International researchers led by ancient DNA experts from the University of Adelaide, Australia, said that they had settled the longstanding issue of the origins of the people who introduced farming to Europe some 8,000 years ago.
DNA carefully extracted from a complete graveyard of Early Neolithic farmers unearthed at the town of Derenburg in Saxony-Anhalt, central Germany, suggests that farming was introduced to Europe from people living in the Ancient Near East.

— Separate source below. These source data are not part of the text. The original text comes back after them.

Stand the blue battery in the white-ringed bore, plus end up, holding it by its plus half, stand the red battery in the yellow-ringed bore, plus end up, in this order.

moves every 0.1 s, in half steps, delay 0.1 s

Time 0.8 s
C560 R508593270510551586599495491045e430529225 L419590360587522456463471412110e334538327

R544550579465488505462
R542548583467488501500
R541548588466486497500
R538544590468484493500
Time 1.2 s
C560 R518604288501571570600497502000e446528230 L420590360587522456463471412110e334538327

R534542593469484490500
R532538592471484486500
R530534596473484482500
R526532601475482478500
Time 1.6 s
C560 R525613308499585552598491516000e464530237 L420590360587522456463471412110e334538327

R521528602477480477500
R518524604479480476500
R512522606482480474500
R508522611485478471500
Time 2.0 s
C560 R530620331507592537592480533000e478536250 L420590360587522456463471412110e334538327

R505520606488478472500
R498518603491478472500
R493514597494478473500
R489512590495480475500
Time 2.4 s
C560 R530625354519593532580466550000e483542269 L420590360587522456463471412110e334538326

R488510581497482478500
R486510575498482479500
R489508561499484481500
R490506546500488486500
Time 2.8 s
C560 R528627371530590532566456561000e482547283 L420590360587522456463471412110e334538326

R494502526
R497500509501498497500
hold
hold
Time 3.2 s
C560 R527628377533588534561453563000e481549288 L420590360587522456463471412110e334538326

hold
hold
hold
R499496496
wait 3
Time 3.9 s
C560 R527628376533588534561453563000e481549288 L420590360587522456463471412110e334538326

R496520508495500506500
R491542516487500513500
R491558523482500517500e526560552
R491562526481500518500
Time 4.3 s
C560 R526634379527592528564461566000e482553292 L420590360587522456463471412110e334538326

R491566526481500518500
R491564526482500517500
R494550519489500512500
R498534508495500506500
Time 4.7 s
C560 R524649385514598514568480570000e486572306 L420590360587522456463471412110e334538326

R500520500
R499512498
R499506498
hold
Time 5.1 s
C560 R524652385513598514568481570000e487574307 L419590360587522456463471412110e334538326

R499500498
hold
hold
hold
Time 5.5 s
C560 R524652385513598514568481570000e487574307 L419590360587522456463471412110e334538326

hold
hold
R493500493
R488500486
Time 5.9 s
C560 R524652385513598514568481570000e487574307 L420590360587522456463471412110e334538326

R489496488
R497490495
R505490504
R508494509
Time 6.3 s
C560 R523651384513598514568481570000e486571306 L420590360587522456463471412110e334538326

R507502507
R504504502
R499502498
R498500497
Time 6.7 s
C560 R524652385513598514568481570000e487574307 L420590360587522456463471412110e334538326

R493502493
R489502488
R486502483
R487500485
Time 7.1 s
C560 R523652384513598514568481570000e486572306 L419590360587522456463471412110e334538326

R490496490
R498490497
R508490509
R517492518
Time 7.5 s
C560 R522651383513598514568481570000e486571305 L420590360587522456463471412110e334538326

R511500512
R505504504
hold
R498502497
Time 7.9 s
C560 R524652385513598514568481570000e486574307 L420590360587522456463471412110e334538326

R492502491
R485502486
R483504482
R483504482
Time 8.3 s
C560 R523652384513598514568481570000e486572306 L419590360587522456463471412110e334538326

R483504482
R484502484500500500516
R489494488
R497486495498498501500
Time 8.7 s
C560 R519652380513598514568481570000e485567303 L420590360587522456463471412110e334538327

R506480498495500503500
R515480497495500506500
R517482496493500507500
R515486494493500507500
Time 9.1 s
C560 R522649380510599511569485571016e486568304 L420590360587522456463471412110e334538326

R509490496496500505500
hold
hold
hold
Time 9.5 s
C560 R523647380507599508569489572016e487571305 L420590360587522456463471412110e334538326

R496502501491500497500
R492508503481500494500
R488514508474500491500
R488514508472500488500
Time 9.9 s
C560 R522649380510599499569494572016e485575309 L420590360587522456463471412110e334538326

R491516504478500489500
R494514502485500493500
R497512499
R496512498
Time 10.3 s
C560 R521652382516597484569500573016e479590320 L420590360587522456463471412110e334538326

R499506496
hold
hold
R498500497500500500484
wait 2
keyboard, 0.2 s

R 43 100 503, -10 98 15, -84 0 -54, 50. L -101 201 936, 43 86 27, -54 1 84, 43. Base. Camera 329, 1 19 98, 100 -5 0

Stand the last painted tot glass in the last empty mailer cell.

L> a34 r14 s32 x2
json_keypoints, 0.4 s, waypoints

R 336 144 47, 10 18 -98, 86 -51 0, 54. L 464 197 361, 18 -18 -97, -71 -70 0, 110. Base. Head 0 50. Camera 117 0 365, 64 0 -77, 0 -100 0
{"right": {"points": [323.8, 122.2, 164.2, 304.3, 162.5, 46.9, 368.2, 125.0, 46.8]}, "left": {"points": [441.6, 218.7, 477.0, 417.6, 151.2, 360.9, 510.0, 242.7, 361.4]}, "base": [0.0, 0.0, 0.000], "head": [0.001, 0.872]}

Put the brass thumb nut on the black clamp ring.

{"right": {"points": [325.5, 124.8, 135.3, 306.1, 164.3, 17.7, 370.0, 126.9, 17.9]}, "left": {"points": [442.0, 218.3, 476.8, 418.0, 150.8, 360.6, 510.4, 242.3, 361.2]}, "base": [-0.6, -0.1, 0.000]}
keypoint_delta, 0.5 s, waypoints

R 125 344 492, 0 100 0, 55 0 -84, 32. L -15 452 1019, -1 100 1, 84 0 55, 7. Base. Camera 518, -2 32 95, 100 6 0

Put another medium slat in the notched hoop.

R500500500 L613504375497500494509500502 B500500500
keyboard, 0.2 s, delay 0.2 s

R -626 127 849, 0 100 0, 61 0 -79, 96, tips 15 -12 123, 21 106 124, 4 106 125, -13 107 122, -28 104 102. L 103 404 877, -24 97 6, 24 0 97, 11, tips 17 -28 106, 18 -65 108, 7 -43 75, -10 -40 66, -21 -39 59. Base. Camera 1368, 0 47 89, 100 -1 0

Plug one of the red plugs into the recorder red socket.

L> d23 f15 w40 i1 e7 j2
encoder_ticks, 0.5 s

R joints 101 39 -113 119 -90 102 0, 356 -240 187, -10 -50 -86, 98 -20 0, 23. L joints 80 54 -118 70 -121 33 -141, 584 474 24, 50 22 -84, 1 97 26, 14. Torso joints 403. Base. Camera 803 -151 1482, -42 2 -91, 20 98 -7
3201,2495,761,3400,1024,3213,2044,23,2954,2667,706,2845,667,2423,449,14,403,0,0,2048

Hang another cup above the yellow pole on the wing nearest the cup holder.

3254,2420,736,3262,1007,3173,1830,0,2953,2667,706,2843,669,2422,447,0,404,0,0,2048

The detailed genetic study of one of the first farming communities in Europe, from central Germany, reveals marked similarities with populations living in the Ancient Near East (modern-day Turkey, Iraq and other countries) rather than those from Europe, the Australian Centre for Ancient DNA (ACAD) at the University of Adelaide said in a news statement about the research.
“This overturns current thinking, which accepts that the first European farming populations were constructed largely from existing populations of hunter-gatherers, who had either rapidly learned to farm or interbred with the invaders,” said project leader Professor Alan Cooper, director of ACAD.
Invaders With Revolutionary Ideas
“We have finally resolved the question of who the first farmers in Europe were–invaders with revolutionary new ideas, rather than populations of Stone Age hunter-gatherers who already existed in the area,” said Wolfgang Haak, lead author and senior research associate with ACAD at the University of Adelaide.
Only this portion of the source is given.